Я встал перед ним и втиснул ствол нагана ему в лоб.
– На колени!
Он не двигался.
– На колени! Пристрелю!
Он засопел, сполз с бревна и встал передо мной на колени.
– Ну давай! Помрет Алешка, а мама тебя растерзает! – просипел.
– Не сметь! Не сметь называть так их Императорские Величества!
– Ладно-ладно, опусти револьвертик, а то еще нажмешь нечаянно.
– Как ты нас нашел?! Кто тебя послал?
Он молчал.
– Говори, убью.
– А папе я так и сказал: ежели вдруг пропаду – пусть он знает, что это вы, охвицеры, меня извели.
– А мне по хер, – сказал я и взвел курок.
Все же вышибить мозги или прострелить ногу любимцу Государыни я не решился. Он это почувствовал, встал с колен, и я вынужден был высоко задрать руку с револьвером, чтобы по-прежнему упирать ствол ему в лоб.
– А иди-ка ты, паря… – сказал Распутин, хотя стоял неподвижно и не пытался отвести мою руку с револьвером.
Я отступил на шаг и опустил револьвер. Чувствовал, что он ухмыляется в темноте.
– Пошел вон!
– Я-то пойду, да только ты сильно не расходись. Подумай, что будет, если я расскажу папе и маме, как ты меня убить хотел.
– Убирайся!
Он закосолапил черной здоровенной тушей к воротам.
– Слышь, дядя.
Он остановился.
– Ты бойся меня.
Он не ответил и, кажется, ухмылялся. Ушел.
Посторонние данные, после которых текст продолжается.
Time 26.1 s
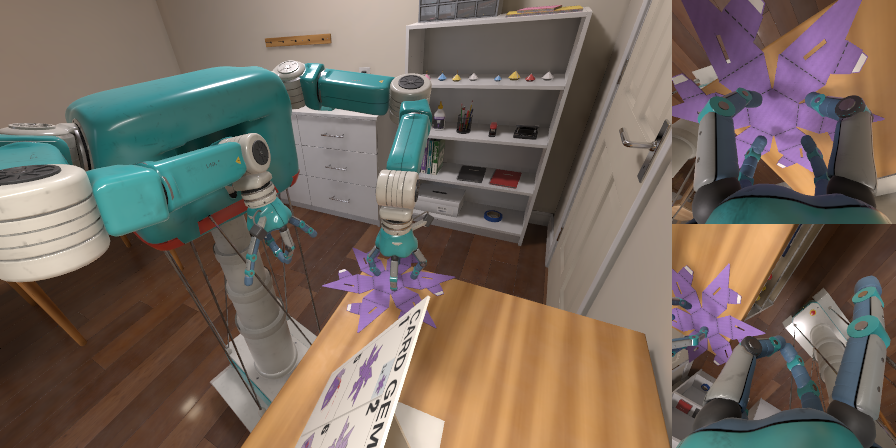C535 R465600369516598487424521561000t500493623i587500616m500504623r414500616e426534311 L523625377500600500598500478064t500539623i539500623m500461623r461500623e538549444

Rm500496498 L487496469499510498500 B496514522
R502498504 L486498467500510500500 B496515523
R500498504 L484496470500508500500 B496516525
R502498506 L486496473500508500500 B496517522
Я сел на бревно. Тепло и серебряные трели в траве. И луна серебряная. Пожалуется эта сволочь Государыне или нет? Я рисковал потерять расположение Их Величеств, но самозванца нужно было припугнуть. Кто, если не я? Такая уж ночь мне выдалась…
Из записок мичмана Анненкова
30 июля 1918 года
Утром мы узнали о новом решении Государя. Он не хотел больше во Владивосток, а склонялся к новому плану – идти на север. Мы все сидели за столом в ожидании каши и чая, когда Государь огорошил нас этой новостью.
– Куда же мы направляемся, Ваше Императорское Величество? – спросил Бреннер.
– Наш друг рассказал нам, что неподалеку есть заброшенный старообрядческий скит. Там избы, пригодные для жилья. Там мы можем перезимовать, – сказал Государь.
– Перезимовать? – переспросил Бреннер. – В этих местах?!
Остальные молчали, пораженные.
– А что дальше?
– А за зиму, глядишь, все и перемелется, – ответил Распутин вместо Государя.
Явился ночью неизвестно откуда и надул в уши Государю и Государыне невесть что.
– Что перемелется? – спросили одновременно Лиховский и Каракоев.
– А все вот это безобразие. К весне все либо перемрут, либо перебесятся. И Государю все будут рады, когда он объявится, – пояснил Старец.